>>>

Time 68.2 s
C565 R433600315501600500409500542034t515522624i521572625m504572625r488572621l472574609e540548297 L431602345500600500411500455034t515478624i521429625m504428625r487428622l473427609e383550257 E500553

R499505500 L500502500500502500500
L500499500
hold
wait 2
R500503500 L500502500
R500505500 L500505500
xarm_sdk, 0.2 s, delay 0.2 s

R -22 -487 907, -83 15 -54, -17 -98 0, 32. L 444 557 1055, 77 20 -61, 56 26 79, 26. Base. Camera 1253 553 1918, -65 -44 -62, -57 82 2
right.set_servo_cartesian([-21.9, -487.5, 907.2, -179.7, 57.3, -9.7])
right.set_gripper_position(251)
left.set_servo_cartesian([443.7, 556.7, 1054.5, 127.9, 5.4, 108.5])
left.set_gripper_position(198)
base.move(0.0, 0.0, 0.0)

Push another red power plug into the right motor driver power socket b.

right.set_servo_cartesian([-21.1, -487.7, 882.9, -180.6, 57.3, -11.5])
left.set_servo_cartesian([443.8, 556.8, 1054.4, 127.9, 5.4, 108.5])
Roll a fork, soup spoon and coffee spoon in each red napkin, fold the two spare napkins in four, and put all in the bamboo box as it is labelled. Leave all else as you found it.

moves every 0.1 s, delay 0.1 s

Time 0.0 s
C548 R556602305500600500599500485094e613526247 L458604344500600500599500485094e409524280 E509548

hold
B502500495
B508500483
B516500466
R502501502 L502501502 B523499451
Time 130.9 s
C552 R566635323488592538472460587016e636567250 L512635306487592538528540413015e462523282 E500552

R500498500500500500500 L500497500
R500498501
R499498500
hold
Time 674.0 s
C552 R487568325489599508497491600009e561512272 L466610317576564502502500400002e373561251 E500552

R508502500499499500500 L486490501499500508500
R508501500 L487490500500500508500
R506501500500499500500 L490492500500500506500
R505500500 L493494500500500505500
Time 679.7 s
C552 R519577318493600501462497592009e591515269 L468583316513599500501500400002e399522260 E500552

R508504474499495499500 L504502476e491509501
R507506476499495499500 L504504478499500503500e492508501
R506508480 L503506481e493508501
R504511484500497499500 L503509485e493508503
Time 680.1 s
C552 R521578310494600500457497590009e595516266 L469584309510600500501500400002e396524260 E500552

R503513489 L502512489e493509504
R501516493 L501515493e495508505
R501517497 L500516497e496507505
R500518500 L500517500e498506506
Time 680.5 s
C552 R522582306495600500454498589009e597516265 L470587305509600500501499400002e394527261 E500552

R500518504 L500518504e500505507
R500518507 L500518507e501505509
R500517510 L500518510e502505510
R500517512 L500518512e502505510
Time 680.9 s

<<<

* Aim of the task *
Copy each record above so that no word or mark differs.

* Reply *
Time 68.2 s
C565 R433600315501600500409500542034t515522624i521572625m504572625r488572621l472574609e540548297 L431602345500600500411500455034t515478624i521429625m504428625r487428622l473427609e383550257 E500553

R499505500 L500502500500502500500
L500499500
hold
wait 2
R500503500 L500502500
R500505500 L500505500
xarm_sdk, 0.2 s, delay 0.2 s

R -22 -487 907, -83 15 -54, -17 -98 0, 32. L 444 557 1055, 77 20 -61, 56 26 79, 26. Base. Camera 1253 553 1918, -65 -44 -62, -57 82 2
right.set_servo_cartesian([-21.9, -487.5, 907.2, -179.7, 57.3, -9.7])
right.set_gripper_position(251)
left.set_servo_cartesian([443.7, 556.7, 1054.5, 127.9, 5.4, 108.5])
left.set_gripper_position(198)
base.move(0.0, 0.0, 0.0)

Push another red power plug into the right motor driver power socket b.

right.set_servo_cartesian([-21.1, -487.7, 882.9, -180.6, 57.3, -11.5])
left.set_servo_cartesian([443.8, 556.8, 1054.4, 127.9, 5.4, 108.5])
Roll a fork, soup spoon and coffee spoon in each red napkin, fold the two spare napkins in four, and put all in the bamboo box as it is labelled. Leave all else as you found it.

moves every 0.1 s, delay 0.1 s

Time 0.0 s
C548 R556602305500600500599500485094e613526247 L458604344500600500599500485094e409524280 E509548

hold
B502500495
B508500483
B516500466
R502501502 L502501502 B523499451
Time 130.9 s
C552 R566635323488592538472460587016e636567250 L512635306487592538528540413015e462523282 E500552

R500498500500500500500 L500497500
R500498501
R499498500
hold
Time 674.0 s
C552 R487568325489599508497491600009e561512272 L466610317576564502502500400002e373561251 E500552

R508502500499499500500 L486490501499500508500
R508501500 L487490500500500508500
R506501500500499500500 L490492500500500506500
R505500500 L493494500500500505500
Time 679.7 s
C552 R519577318493600501462497592009e591515269 L468583316513599500501500400002e399522260 E500552

R508504474499495499500 L504502476e491509501
R507506476499495499500 L504504478499500503500e492508501
R506508480 L503506481e493508501
R504511484500497499500 L503509485e493508503
Time 680.1 s
C552 R521578310494600500457497590009e595516266 L469584309510600500501500400002e396524260 E500552

R503513489 L502512489e493509504
R501516493 L501515493e495508505
R501517497 L500516497e496507505
R500518500 L500517500e498506506
Time 680.5 s
C552 R522582306495600500454498589009e597516265 L470587305509600500501499400002e394527261 E500552

R500518504 L500518504e500505507
R500518507 L500518507e501505509
R500517510 L500518510e502505510
R500517512 L500518512e502505510
Time 680.9 s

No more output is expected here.